Aussi utile qu’esthétique
3 Février 2023, c’est donc parti pour un plessage “revival” à Saint-Aubin-des-Coudrais! Le défi du jour: entailler les jeunes rameaux pour les plier et les entrelacer autour de piquets plantés à intervalles réguliers. La ferme “témoin” de cette première journée technique de l’année du Club agroforestier sarthois était idéale pour l’élaboration d’une haie plessée: une vingtaine de mètres linéaires jouxtant un remarquable peuplier et comptant un nombre important d’arbres têtards. A la tête de cette exploitation presque centenaire de 86 ha (dont 2 sur un bois), Jérôme Cléradin souhaitait parfaire une récente formation sur les trognes. “ Il y avait eu une partie tressage et je m’étais donc rapproché du Club agroforestier car j’avais envie de reconstituer des haies.” Un désir partagé par Mathias Schmitt, habitant de Saint-Marceau, qui souhaite mettre en valeur son terrain paysager: “J’ai une haie d’aubépine retournée à l'état sauvage de cent cinquante mètres. Je ne savais pas si je devais la couper à ras pour qu’elle recèpe ou la plesser. Je vais sans doute faire une bonne partie de plessage, autant pour le côté utile qu’esthétique. Car le rendu est très joli.” Et ne coûte pas bien cher par rapport à une clôture artificielle…
Le plessage
Etape 1
Les outils
Se munir d’une serpe, d’un sécateur de force ou d’une scie japonaise, d’une masse (ou d’une mailloche) qui servira à enfoncer les pieux (vivant déjà dans la haie ou achetés). Une tronçonneuse peut être utilisée pour les gros brins.
Etape 2
Nettoyer la haie
A l’aide d’un sécateur à manche et d’un croissant, éliminer nettoyer le bois mort, les ronces. Conserver les brins (les plus droits) qui seront plessés.
Etape 3
Coucher les brins
Entailler obliquement la base des brins à l’aide d’une serpe ou d’une tronçonneuse pour permettre leur pliage sans les rompre. Puis supprimer le talon (résidu de tronc) qui reste près de la souche. Les coucher ensuite à l’horizontale.
Etape 4
Planter les pieux et entrelacer les brins
A l’aide d’une masse, planter les pieux (type idéal: acacia) par coudée (tous les 40 cm). Exemple: 25 pieux pour dix mètres. Puis entrelacer les brins de part et d’autre des piquets.
Etape 5
La parure
Pour maintenir et solidariser les pieux, tresser le sommet de la haie avec des brins de bois mort.

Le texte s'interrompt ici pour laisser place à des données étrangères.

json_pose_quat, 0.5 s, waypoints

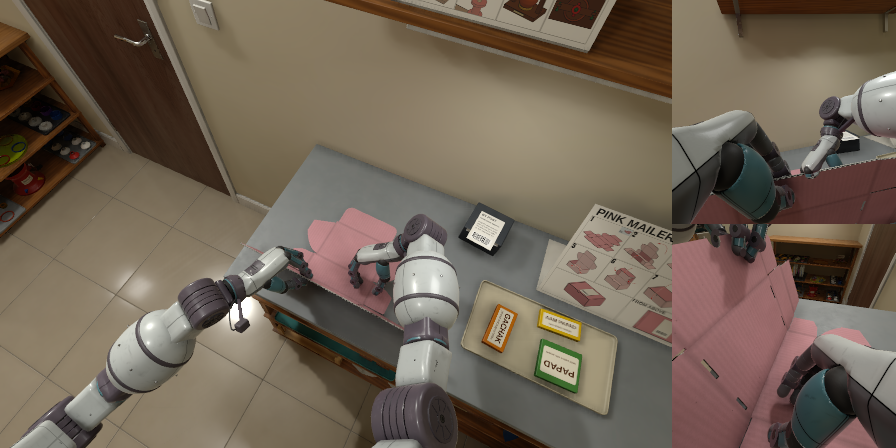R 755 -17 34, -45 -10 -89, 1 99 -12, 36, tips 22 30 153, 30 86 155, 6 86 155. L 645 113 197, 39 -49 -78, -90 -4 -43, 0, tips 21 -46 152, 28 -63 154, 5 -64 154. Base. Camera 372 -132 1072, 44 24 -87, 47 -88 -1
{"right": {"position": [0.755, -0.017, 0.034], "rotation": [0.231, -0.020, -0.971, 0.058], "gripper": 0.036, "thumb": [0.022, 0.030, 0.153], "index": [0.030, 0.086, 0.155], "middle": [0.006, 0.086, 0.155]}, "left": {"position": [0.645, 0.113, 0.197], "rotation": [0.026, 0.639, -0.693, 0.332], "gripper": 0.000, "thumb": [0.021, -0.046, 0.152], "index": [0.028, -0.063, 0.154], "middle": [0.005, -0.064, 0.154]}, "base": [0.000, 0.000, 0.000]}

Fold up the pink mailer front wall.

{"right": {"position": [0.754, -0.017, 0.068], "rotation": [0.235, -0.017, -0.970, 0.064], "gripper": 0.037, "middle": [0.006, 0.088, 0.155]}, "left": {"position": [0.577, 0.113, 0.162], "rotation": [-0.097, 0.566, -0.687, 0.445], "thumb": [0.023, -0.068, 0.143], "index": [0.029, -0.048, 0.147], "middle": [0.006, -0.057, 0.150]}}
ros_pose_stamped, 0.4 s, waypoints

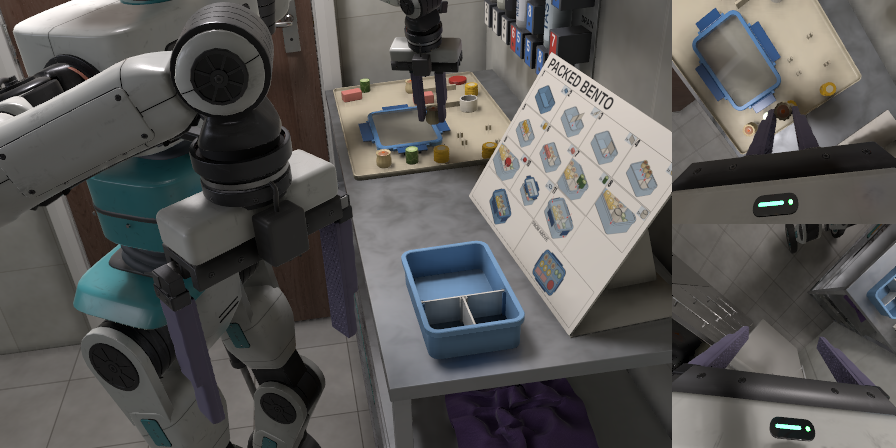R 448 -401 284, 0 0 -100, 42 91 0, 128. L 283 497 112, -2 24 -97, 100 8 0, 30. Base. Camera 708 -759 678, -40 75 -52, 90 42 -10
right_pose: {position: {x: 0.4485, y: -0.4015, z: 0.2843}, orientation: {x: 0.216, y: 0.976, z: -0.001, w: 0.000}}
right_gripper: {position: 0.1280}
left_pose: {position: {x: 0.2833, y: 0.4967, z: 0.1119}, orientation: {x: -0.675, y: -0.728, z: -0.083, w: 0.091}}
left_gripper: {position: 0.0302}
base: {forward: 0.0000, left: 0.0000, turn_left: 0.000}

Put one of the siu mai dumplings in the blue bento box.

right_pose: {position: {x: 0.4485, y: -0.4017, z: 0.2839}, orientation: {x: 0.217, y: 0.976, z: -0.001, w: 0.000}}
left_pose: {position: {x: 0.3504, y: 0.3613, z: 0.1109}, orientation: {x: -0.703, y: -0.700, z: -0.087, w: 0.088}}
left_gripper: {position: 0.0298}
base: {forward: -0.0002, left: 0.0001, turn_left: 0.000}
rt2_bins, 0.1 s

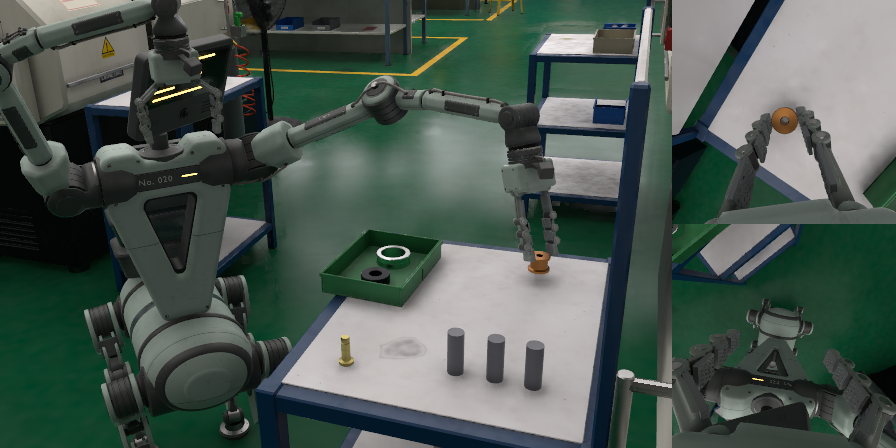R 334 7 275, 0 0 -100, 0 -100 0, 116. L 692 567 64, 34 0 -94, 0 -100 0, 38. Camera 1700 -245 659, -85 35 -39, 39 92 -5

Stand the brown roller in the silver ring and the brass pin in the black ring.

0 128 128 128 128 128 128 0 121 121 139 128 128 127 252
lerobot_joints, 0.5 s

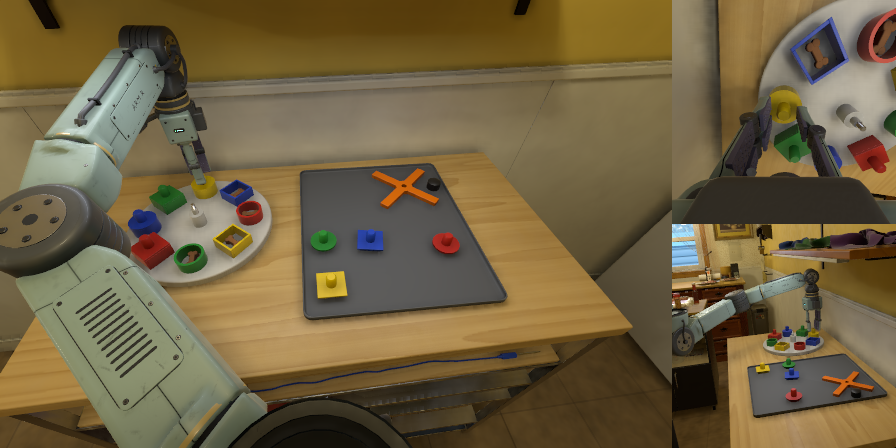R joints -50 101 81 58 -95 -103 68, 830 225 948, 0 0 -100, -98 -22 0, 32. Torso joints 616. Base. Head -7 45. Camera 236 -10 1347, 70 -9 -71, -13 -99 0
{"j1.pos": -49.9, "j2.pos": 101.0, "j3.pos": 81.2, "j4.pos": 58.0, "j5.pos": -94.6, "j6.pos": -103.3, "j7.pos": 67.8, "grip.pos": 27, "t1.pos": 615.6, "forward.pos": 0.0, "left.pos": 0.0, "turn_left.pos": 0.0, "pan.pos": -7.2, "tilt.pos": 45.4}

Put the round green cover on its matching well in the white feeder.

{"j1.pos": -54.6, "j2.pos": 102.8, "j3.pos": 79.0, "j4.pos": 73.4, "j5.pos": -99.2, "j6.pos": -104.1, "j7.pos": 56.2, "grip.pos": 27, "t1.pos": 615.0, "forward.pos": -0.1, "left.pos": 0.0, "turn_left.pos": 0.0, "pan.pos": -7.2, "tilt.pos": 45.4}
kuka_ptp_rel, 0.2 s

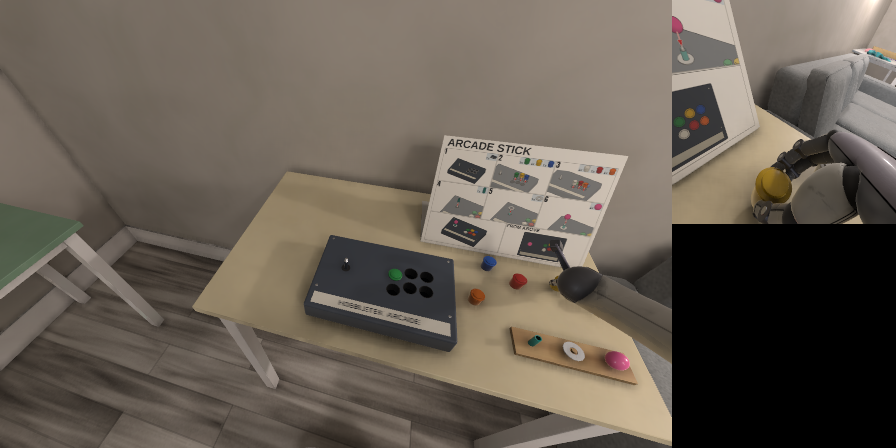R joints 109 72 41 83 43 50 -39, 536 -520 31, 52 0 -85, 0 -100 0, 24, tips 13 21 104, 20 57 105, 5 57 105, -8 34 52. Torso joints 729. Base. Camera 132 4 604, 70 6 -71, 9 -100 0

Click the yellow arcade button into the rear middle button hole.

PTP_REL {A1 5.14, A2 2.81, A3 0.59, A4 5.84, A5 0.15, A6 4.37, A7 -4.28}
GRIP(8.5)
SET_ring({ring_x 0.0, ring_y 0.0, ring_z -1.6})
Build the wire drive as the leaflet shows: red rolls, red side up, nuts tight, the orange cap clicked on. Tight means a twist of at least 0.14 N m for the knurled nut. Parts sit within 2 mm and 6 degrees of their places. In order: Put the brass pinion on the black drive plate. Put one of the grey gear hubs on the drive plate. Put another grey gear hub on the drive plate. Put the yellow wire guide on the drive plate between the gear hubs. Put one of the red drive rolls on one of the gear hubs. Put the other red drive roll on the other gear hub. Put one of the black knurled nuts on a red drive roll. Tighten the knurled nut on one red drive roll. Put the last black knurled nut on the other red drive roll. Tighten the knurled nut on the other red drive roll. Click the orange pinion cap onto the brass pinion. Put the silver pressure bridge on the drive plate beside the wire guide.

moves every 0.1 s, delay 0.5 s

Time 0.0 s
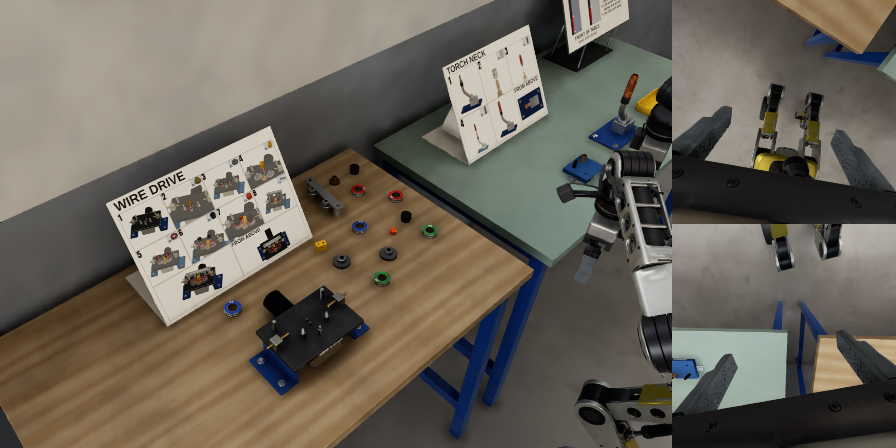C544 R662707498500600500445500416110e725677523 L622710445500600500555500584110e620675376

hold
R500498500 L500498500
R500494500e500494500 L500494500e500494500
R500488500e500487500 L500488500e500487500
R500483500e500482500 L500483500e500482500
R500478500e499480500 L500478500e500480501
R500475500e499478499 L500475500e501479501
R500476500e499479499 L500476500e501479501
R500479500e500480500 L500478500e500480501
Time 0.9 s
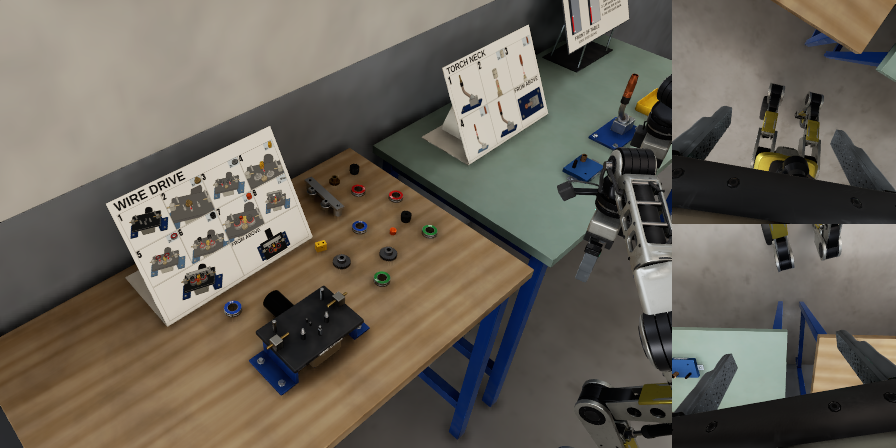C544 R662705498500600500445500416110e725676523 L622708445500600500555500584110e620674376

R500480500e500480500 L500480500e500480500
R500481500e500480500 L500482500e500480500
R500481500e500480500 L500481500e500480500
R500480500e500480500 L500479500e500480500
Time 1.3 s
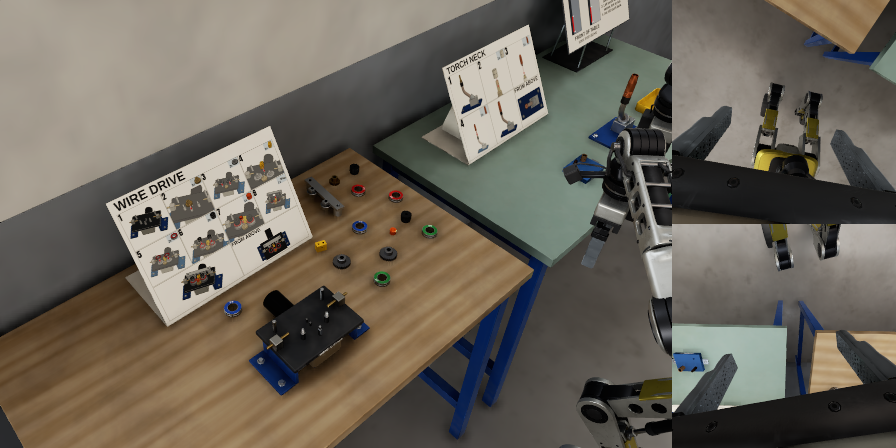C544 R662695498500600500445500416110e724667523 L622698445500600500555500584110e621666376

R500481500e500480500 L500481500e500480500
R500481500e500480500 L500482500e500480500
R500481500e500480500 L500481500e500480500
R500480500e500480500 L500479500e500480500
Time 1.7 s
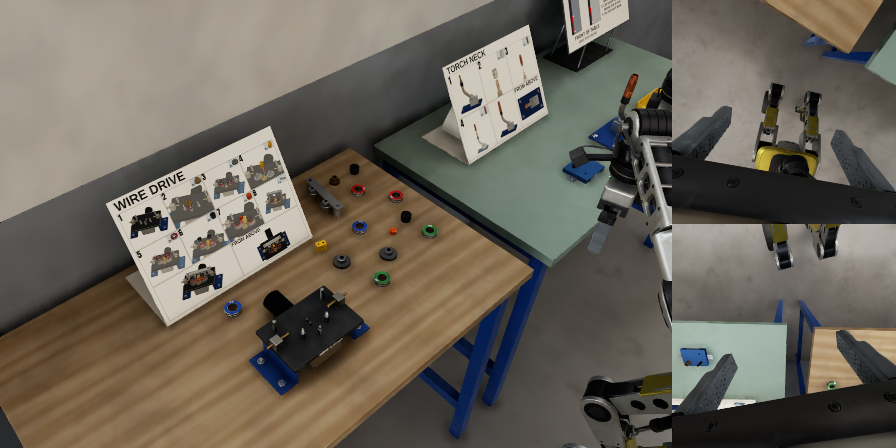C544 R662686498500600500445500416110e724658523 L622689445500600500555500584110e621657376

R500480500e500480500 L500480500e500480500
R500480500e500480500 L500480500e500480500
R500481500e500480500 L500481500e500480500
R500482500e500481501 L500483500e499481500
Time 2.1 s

Club agroforestier sarthois
“Quatre journées techniques par an”
Né en 2019 à l’initiative de la Chambre d’Agriculture, le club compte une quarantaine d’inscrits, agris comme particuliers. “Je suis à l’écoute de leurs envies, qu’elles soient utilitaires ou esthétiques, souligne Claire Lemarié, animatrice du groupe et conseillère bocage-agroforesterie à la Chambre. Puis on leur propose quatre journées techniques par an, une par saison, dont une avec un expert extérieur comme à St-Aubin-des-Coudrais. On y intègre également un volet sur la reconnaissance botanique. ”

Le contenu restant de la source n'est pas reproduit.